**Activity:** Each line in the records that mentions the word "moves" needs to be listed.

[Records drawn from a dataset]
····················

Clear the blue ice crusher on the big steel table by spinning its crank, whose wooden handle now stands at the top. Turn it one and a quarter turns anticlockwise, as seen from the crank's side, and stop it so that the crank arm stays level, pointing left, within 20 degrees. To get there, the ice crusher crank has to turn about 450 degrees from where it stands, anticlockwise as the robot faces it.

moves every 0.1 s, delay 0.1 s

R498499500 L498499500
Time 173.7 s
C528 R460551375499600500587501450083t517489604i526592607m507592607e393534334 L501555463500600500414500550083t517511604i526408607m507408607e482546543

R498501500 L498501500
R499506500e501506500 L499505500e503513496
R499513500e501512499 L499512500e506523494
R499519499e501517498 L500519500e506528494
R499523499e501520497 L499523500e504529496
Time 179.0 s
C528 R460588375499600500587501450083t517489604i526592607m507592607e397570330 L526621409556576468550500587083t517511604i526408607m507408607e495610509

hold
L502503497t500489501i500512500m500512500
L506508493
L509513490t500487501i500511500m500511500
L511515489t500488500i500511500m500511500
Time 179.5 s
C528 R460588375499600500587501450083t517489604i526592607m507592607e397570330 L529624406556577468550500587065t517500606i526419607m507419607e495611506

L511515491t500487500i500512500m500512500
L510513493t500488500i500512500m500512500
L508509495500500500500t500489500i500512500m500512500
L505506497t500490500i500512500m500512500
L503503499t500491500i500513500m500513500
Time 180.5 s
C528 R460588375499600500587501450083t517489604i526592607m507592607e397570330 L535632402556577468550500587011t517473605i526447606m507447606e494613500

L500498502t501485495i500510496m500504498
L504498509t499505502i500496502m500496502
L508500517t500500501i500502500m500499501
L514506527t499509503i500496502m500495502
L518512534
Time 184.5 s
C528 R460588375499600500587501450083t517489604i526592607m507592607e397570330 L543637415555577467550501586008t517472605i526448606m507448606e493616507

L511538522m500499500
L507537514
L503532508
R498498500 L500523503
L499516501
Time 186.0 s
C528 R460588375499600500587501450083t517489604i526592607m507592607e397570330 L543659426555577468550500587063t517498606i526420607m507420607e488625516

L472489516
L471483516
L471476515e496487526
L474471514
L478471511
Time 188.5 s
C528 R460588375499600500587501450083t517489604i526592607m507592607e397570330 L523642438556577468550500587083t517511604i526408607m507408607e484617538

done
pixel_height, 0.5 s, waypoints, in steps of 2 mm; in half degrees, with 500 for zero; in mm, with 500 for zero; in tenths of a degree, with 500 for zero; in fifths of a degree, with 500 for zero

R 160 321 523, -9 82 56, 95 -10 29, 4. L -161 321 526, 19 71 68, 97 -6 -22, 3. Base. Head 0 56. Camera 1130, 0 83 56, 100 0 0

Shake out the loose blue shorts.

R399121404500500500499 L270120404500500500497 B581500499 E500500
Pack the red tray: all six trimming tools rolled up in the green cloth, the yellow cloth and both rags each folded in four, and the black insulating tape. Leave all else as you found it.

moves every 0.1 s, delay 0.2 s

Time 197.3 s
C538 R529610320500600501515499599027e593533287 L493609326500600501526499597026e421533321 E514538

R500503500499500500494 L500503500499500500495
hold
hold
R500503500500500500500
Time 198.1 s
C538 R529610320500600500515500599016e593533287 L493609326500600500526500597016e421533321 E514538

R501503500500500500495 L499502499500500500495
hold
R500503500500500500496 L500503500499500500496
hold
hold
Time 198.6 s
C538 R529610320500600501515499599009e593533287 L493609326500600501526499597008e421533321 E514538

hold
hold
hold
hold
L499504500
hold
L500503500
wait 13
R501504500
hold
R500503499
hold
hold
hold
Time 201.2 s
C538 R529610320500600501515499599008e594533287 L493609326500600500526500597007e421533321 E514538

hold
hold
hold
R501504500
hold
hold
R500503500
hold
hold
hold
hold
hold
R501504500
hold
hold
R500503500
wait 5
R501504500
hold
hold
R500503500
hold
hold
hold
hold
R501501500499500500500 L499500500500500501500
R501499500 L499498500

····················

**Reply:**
moves every 0.1 s, delay 0.1 s
moves every 0.1 s, delay 0.2 s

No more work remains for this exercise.